The German Questions


The guilt question received its universal impact from the charges brought against us Germans by the victors and the world. In the summer of 1945, when in all towns and villages the posters hung with the pictures and stories from Belsen and the crucial statement, “You are the guilty!” consciences grew uneasy, horror gripped many who had indeed not known this, and something rebelled: who indicts me there? No signature, no authority—the poster came as though from empty space. It is only human that the accused, whether justly or unjustly charged, tries to defend himself.

The guilt question in political conflicts is very old. It played a great part, for instance, in the arguments between Napoleon and England, between Prussia and Austria. The Romans may have been the first to introduce into politics the claim to their own moral right, and the moral condemnation of their opponents. Against this stands on the one hand the naïveté of the objective Greeks, and on the other the ancient Jewish self-indictment before God.

That condemnation by the victorious powers became a means of politics and impure in its motives—this fact itself is a guilt pervading history.

After World War I, the Treaty of Versailles decided the war-guilt question, against Germany. Historians of all countries have since discarded the theory that only one side was guilty. At that time, as Lloyd George put it, all sides had “skidded” into the war.

Today things are altogether different. The question of guilt has acquired a more comprehensive meaning. It sounds quite unliké before.

This time the war-guilt question, in the foreground after 1918, is very clear. The war was unleashed by Hitler Germany. Germany is guilty of the war through its régime, which started the war at its own chosen moment, while none of the rest wanted it.

Today, however, “You are the guilty” means much more than war guilt.

That poster has by now been almost forgotten. But what we learned from it has remained: first, the reality of a world opinion which condemns us as a nation—and second, our own concern.

World opinion matters to us. It is mankind which so considers us—a fact to which we cannot be indifferent. Besides, guilt is coming to be a political weapon. Being held guilty, we have in this view deserved whatever grief we have come to, and are yet to come to. Herein lies the justification of the politicians who partition Germany, who restrict its reconstruction possibilities, who would leave it peaceless, suspended between life and death. The political question—which we do not have to decide and whose decision we can scarcely influence even by our most blameless conduct—is whether it is politically sensible, purposeful, safe and just to turn a whole nation into a pariah nation, to degrade it beneath all others, to dishonor it further, once it had dishonored itself. Here we are not discussing this question, nor the political question whether, and in what sense, it is necessary and useful to make admissions of guilt. It may be that the condemnation of the German people will stand. It would have tremendous consequences for us. We still hope that some day the statesmen will revise their decision, and the nations their opinion. Yet ours is not to accuse but to accept. The utter impotence to which National-Socialism brought us, and from which there is no escape in the present, technologically conditioned world situation, leaves us no alternative.

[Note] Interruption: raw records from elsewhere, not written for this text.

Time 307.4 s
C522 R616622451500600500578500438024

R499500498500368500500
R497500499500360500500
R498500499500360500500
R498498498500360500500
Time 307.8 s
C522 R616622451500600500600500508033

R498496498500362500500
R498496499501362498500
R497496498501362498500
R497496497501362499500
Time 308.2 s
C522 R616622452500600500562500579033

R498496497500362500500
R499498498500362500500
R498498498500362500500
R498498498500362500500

But even more important to us is how we analyze, judge and cleanse ourselves. Those charges from without no longer are our concern. On the other hand, there are the charges from within which have been voiced in German souls for twelve years, for moments at least, more or less clearly but impossible to overhear. They, by the changes they effect in ourselves, old or young, are the source of whatever self-respect is still possible for us. We must clarify the question of German guilt. This is our own business. It is independent of outside charges, however much we may hear and use them as questions and mirrors.

That statement, “You are the guilty,” can have several meanings. It can mean:

“You must answer for the acts of the régime you tolerated”—this involves our political guilt.

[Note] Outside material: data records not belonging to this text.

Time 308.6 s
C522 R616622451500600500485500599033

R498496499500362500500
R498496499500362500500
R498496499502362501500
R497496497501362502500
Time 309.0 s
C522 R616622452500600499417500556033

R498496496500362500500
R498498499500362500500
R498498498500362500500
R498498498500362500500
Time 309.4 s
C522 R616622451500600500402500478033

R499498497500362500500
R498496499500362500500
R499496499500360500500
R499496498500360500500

Or: “You are guilty, moreover, of giving your support and cooperation to this régime”—therein lies our moral guilt.

Or: “You are guilty of standing by inactively when the crimes were committed”—there, a metaphysical guilt suggests itself.

I hold these three statements to be true—although only the first, concerning political liability, is quite correct and to be made without reservations, while the second and third, on moral and metaphysical guilt, become untrue in legal form, as uncharitable testimony.

A further meaning of “You are the guilty” could be:

“You took part in these crimes, and are therefore criminals yourselves.” This statement, applied to the overwhelming majority of Germans, is patently false.

Lastly, the phrase may mean: “You are inferior as a nation, ignoble, criminal, the scum of the earth, different from all other nations.” This is the collectivist type of thought and appraisal, classifying every individual under these generalizations. It is radically false and itself inhuman, whether done for good or evil ends.

After these brief anticipatory remarks we shall now take up the question at close range.